Key Stage 5: Students are allowed to either continue with the subjects they have taken during GCSE, and take them at the AS and A Level, or choose a new set of subjects, which isn't recommended. The expectations are to study four AS subjects in year 12, and then choose three of the subjects to study at A level in year 13 (It is possible to take more if one wishes).

The National Curriculum for England has undergone major changes. Previously, students took their AS-level exams in year 12, and A Level exams in year 13, with both of the exam grades counting towards the final grade in year 13. However, this has changed - only the final exams in year 13 will count towards the A level grade.
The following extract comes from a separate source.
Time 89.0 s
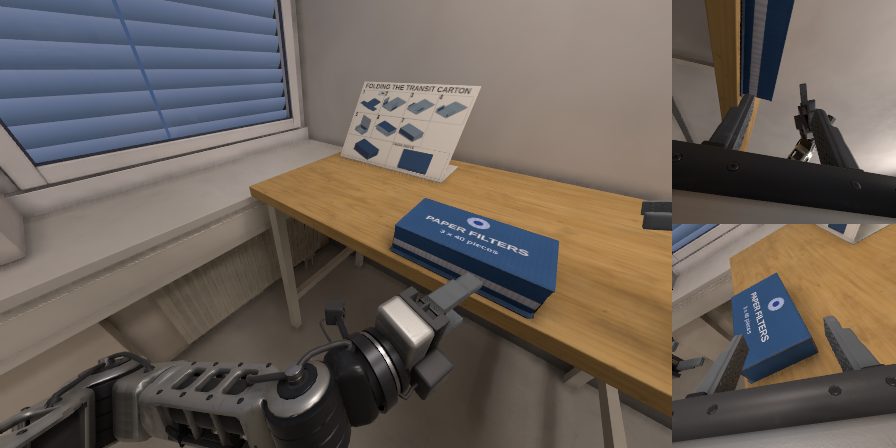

At DESC, the only two subjects where the AS level examinations will still count towards the grade (50% of the grade) are the Mathematics and Further Mathematics courses.
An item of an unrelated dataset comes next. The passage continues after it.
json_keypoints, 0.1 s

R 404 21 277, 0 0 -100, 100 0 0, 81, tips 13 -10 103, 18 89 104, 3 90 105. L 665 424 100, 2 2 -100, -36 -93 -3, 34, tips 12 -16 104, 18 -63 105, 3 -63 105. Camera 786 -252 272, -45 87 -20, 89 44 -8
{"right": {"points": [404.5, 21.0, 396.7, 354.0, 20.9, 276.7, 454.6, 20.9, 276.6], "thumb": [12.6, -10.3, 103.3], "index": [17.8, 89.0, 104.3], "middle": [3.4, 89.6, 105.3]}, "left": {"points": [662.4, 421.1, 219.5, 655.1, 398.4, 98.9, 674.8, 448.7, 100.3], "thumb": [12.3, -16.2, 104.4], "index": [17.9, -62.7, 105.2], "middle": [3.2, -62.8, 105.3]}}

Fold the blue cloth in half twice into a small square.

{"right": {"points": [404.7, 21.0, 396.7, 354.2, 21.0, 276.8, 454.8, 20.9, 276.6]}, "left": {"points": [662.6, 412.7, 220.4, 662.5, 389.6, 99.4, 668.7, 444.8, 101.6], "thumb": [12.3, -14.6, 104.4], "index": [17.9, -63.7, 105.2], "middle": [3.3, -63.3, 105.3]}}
== Extracurricular activities ==

=== General activities ===
A wide range of extracurricular activities is offered, with clubs including a robotics club, multiple ecology-related activities, and several clubs aimed at the development of leadership skills (such as an enterprise club).

=== Duke of Edinburgh International Award ===
The International Award (sometimes known as the Duke of Edinburgh Award) is an international youth awards programme, founded in the UK. As of December 2016, schools from over 144 countries are participating. The award recognises adolescents and young adults for completing a series of self-improvement exercises, aimed at bringing together practical experiences and life skills in order to equip those who participate in it. Dubai English Speaking College allows students from Year 10 up to Year 13 to participate in all three awards (Bronze, Silver and Gold).

=== Sports ===
Dubai English Speaking College maintains Basketball, Football, Netball, Rounders, Rugby Sevens and Rugby Union teams. Each team competes in four age categories, namely U12 (read as under-twelves), U14, U16 and U18.

DESC won the U19 Rugby 7s tournament in Dubai at the 2017 Dubai Rugby 7s.

==KHDA Inspection Report==

The Knowledge and Human Development Authority (KHDA) is an educational quality assurance authority based in Dubai, United Arab Emirates. It undertakes early learning, school and higher learning institution management and rates them, based on the performance of both the students and the teachers, with ratings ranging from Unsatisfactory to Outstanding.

Below is a summary of the inspection ratings for Dubai English Speaking College from 2008–2009 to 2017–2018.

| School name | 2017-2018 | 2016-2017 | 2015-2016 | 2014-2015 | 2013-2014 | 2012-2013 | 2011-2012 | 2010-2011 | 2009-2010 | 2008-2009 |
|---|---|---|---|---|---|---|---|---|---|---|
| Dubai English Speaking College | Outstanding | Outstanding | Outstanding | Outstanding | Outstanding | Outstanding | Outstanding | Good | Good | Good |

==Former Headteachers==
1. Peter Daly - the first headteacher of the school, having founded it in 2005.
2. Andrew Gibbs- appointed as the headteacher in 2011. Under him, the school has doubled in size.
3. Chris Vizzard- previously the deputy headteacher; appointed in 2014 when Andrew Gibbs became the first principal of DESSC (both DESS and DESC).

==Dubai English Speaking School==
Dubai English Speaking School is a private British school, following the National Curriculum for England, and a sister school to the Dubai English Speaking College. DESS is Dubai's oldest English school, founded in 1963 and located in Oud Metha, Dubai. It provides elementary education to students from Foundation Stage 1 (FS1) to year 6, and, as of December 2016, has around 900 students.